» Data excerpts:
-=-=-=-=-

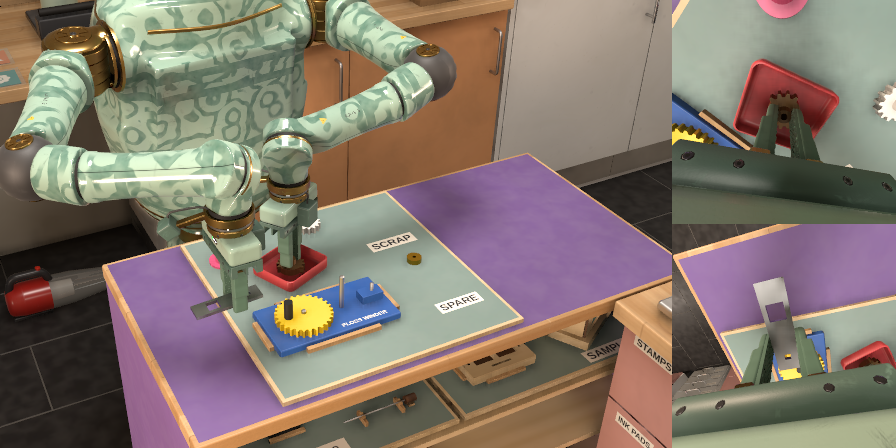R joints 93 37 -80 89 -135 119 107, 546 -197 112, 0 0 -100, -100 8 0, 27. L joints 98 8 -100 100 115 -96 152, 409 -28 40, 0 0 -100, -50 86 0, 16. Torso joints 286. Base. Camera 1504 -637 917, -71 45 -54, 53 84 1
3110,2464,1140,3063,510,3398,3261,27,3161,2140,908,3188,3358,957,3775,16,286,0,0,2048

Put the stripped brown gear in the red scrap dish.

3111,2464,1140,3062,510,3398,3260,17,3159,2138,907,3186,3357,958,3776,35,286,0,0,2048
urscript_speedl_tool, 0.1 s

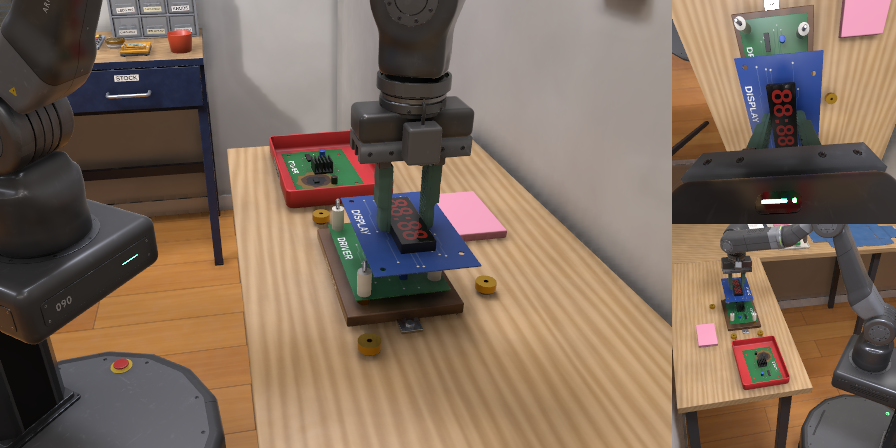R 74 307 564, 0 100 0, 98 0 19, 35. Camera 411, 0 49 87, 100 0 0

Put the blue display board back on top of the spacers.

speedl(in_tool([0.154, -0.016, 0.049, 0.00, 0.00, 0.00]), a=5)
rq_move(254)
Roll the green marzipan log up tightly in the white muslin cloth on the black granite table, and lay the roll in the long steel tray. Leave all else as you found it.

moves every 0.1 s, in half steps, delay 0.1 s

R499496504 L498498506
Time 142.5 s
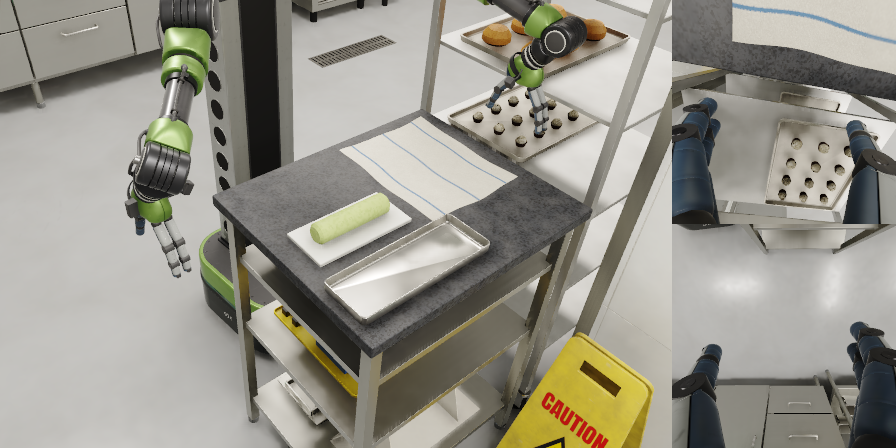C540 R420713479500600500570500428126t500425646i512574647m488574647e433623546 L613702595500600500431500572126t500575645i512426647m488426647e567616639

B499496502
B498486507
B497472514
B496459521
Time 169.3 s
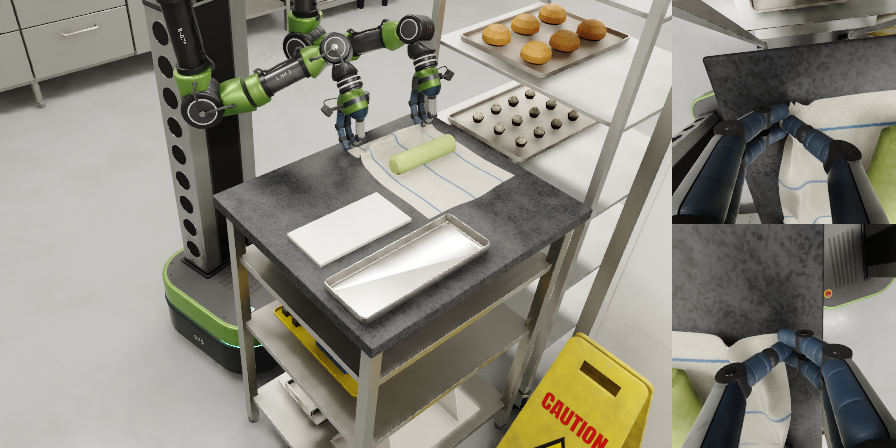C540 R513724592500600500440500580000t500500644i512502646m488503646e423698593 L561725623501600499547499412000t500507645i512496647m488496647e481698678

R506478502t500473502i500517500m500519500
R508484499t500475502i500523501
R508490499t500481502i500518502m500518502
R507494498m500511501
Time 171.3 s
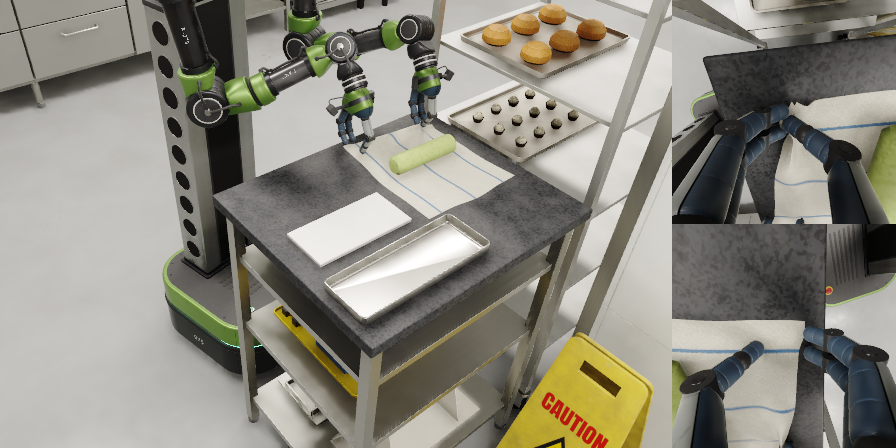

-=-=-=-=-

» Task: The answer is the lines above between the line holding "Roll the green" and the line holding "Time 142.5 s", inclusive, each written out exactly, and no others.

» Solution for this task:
Roll the green marzipan log up tightly in the white muslin cloth on the black granite table, and lay the roll in the long steel tray. Leave all else as you found it.

moves every 0.1 s, in half steps, delay 0.1 s

R499496504 L498498506
Time 142.5 s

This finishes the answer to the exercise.